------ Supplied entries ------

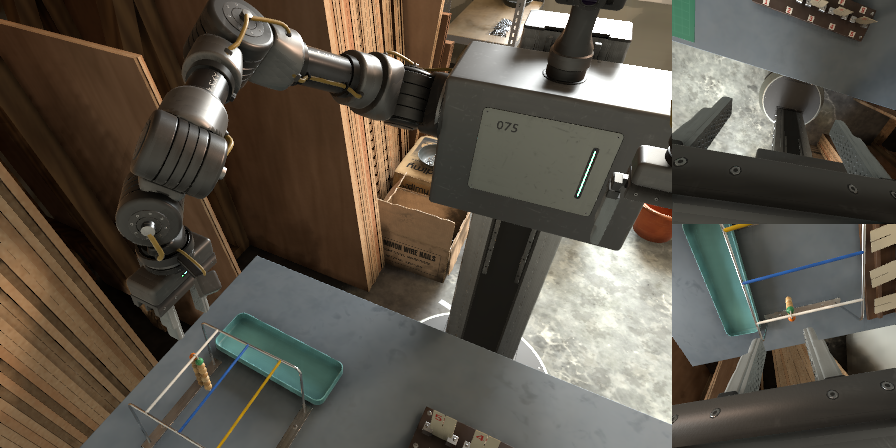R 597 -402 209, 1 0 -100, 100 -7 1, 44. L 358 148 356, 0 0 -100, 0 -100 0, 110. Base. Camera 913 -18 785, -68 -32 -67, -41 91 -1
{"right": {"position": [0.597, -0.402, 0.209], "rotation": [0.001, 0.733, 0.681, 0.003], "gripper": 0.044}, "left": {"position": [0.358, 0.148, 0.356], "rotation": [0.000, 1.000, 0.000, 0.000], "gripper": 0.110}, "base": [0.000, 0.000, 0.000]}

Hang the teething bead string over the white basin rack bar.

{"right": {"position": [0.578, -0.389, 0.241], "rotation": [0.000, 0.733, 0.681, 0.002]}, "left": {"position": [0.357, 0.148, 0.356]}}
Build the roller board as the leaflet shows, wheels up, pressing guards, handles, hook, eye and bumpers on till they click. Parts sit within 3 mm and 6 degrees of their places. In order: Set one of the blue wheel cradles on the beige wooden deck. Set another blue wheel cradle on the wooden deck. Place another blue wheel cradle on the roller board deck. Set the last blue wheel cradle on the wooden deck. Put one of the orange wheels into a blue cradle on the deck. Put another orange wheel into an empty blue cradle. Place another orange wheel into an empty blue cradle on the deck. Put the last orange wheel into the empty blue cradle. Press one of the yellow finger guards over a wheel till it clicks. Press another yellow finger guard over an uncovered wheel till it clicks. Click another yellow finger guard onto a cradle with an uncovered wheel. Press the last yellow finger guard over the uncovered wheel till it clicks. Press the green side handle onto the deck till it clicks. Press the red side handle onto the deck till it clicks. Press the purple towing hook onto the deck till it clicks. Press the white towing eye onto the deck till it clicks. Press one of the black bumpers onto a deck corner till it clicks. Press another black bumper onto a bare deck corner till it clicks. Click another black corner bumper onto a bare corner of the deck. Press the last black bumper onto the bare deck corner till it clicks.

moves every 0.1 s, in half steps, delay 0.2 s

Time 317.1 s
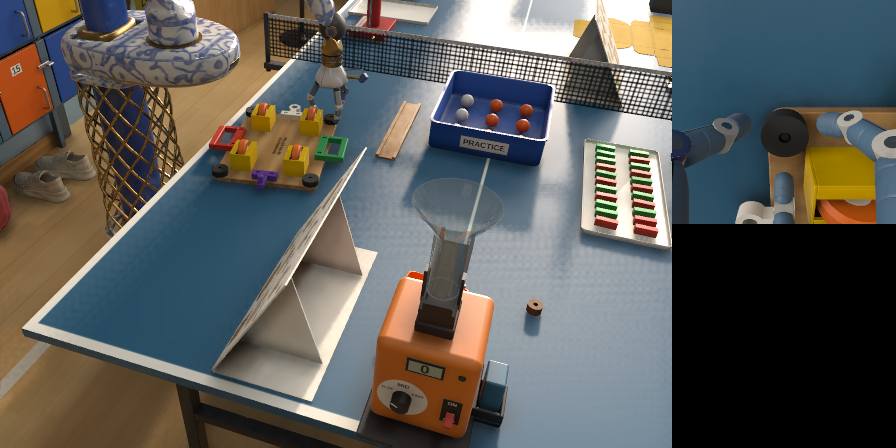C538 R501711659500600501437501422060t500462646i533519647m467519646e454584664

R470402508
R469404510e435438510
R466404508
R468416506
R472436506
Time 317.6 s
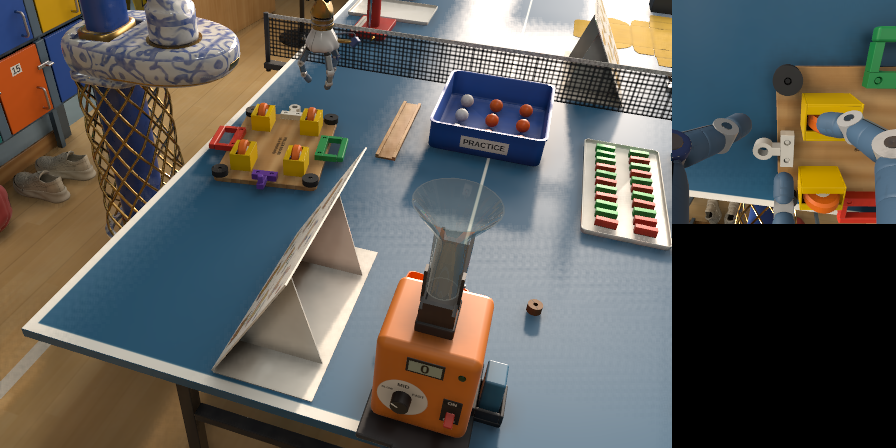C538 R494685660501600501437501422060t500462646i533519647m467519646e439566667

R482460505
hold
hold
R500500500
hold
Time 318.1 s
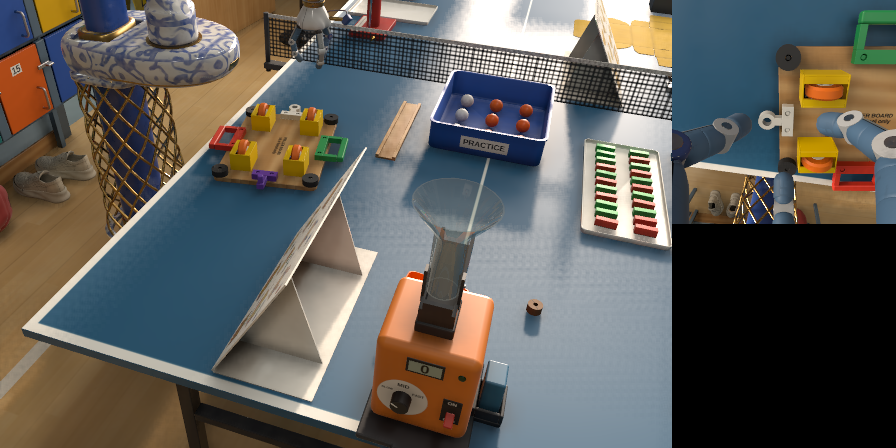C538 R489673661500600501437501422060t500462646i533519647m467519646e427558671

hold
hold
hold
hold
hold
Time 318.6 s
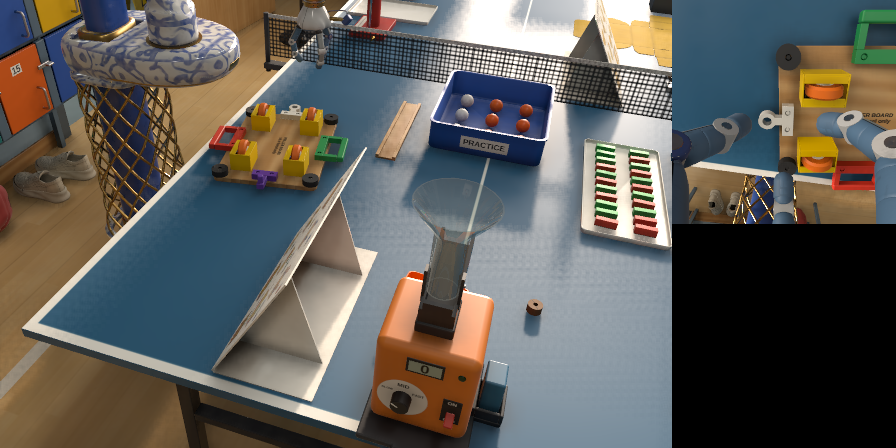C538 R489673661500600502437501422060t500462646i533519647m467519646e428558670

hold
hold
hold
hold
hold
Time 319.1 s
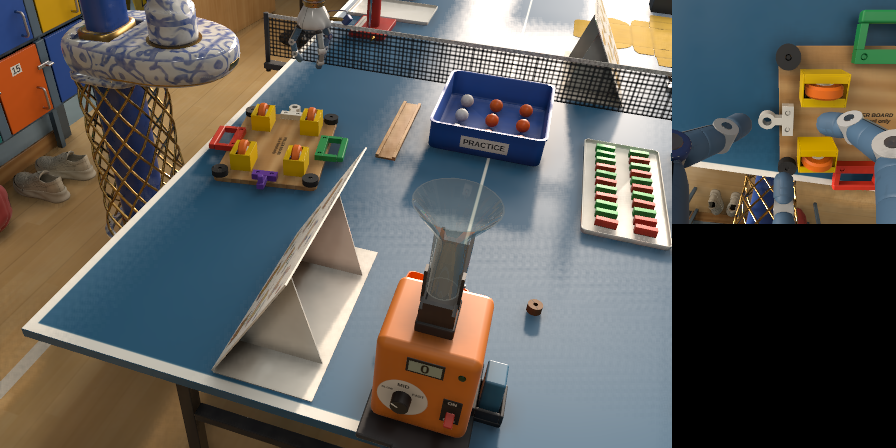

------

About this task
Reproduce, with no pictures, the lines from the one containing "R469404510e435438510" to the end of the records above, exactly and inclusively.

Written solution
R469404510e435438510
R466404508
R468416506
R472436506
Time 317.6 s
C538 R494685660501600501437501422060t500462646i533519647m467519646e439566667

R482460505
hold
hold
R500500500
hold
Time 318.1 s
C538 R489673661500600501437501422060t500462646i533519647m467519646e427558671

hold
hold
hold
hold
hold
Time 318.6 s
C538 R489673661500600502437501422060t500462646i533519647m467519646e428558670

hold
hold
hold
hold
hold
Time 319.1 s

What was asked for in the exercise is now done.